Neither are we discounting the horrible tragedies that are daily inflicted upon the innocent. The sad and stark truth is that the innocent often suffer at the hand of sinners (Heb. 11:25; Jas. 5:10; 1 Pet. 2:18-20).
God is not unacquainted with the sufferings of the innocent. His Son Jesus Christ suffered wrongfully, “the just for the unjust” (1 Pet. 3:18; 2:21-24). We go to God in prayer knowing He is well acquainted with grief, pain and loss (Heb. 4:14-16; Isa. 53:3). God will call to account all those who cause the innocent to suffer (1 Pet. 4:4-5, 16-19).
We take comfort in knowing that little children are innocent of sin and therefore safe in the hands of a loving God (Matt. 19:13-15). While their life on earth has been taken, and the blessing of their lives and love ripped from their families, their life with God is secure. That, after all is said and done, is the “will of God” (1 Tim. 2:4).
This article will offend some people. That is not our intent. Nevertheless, that will be the result to the extent that readers love darkness rather than the light of truth (Jno. 3:19-21). We pray this will not be so as you study this subject from God’s word, for by knowing the truth we are set free from sin’s bondage (Jno. 8:31-36).
Denominationalism is not from God. Jesus built one church, which is His one body, “the fullness of Him who fills all in all” (Matt. 16:18; Eph. 1:22-23; 4:4). Rather than condone and commend denominations, the gospel of Christ condemns religious division: Christ is not divided (Jno. 17:20-21; 1 Cor. 1:10-13). One is not following Jesus Christ when he practices what Jesus opposes. If denominationalism is approved by God there should be clear and convincing Scriptures that teach it. We ask for these Scriptures. In their absence have no confidence that God approves of denominational arrangements or the lives of those involved in its practice and doctrines.
Christians are disciples of Jesus Christ (Acts 11:26). A disciple learns and follows the will of His Master; in this case, Jesus (Lk. 6:40).

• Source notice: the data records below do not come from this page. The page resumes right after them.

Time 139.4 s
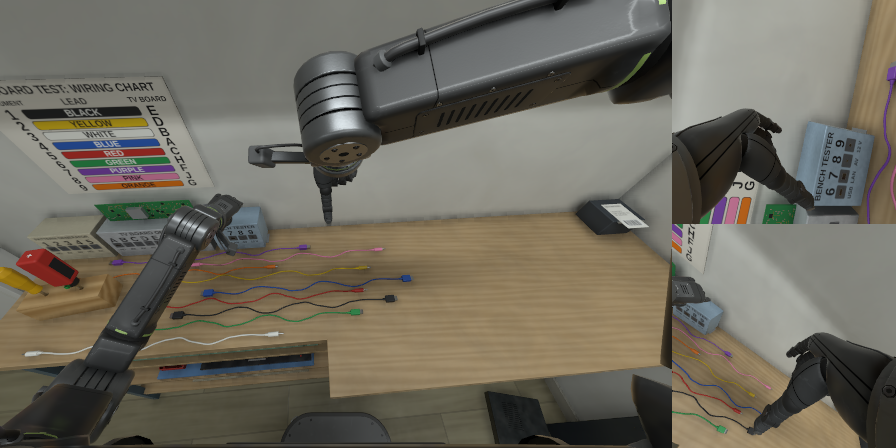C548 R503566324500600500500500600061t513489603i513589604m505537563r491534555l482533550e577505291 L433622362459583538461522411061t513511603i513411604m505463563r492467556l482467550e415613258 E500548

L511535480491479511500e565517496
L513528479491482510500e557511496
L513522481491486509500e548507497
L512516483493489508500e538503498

Since Jesus never taught, endorsed or encouraged denominationalism, one is not following Jesus when he engages in it (Col. 3:17). Such is sin.
Jesus adds saved people to His church, not to denominations (Acts 2:47). Consequently, we cannot count among the saved those who teach and practice denominationalism’s false doctrines (2 Tim. 2:16-19). The Lord knows those who are His.
If there are saved people – Christians – in the denominations, then some things necessarily follow:
1. Denominationalism makes the gospel plan of salvation unnecessary. Gospel preaching that leads to salvation includes the truth about “the kingdom of God and the name of Jesus Christ” and baptism for the remission of sins (Acts 8:5, 12; 2:37-38). Denominations do not preach and practice the Bible plan of salvation. If there are Christians in denominations then people can be Christians without obeying the gospel. Such is not true (Matt. 7:21).
2. Denominationalism makes the church of Christ unnecessary. The New Testament teaches the church is essential to God’s eternal scheme of redemption (Eph. 3:10-11). God is glorified “in the church by Christ Jesus” (Eph. 3:21). Yet, the denominations say one can be saved without being a member of their denomination. True enough; and therefore, unnecessary. When one becomes a Christian the Lord adds him to the blood-bought body, His church (Acts 2:47; 20:28; Eph. 5:23).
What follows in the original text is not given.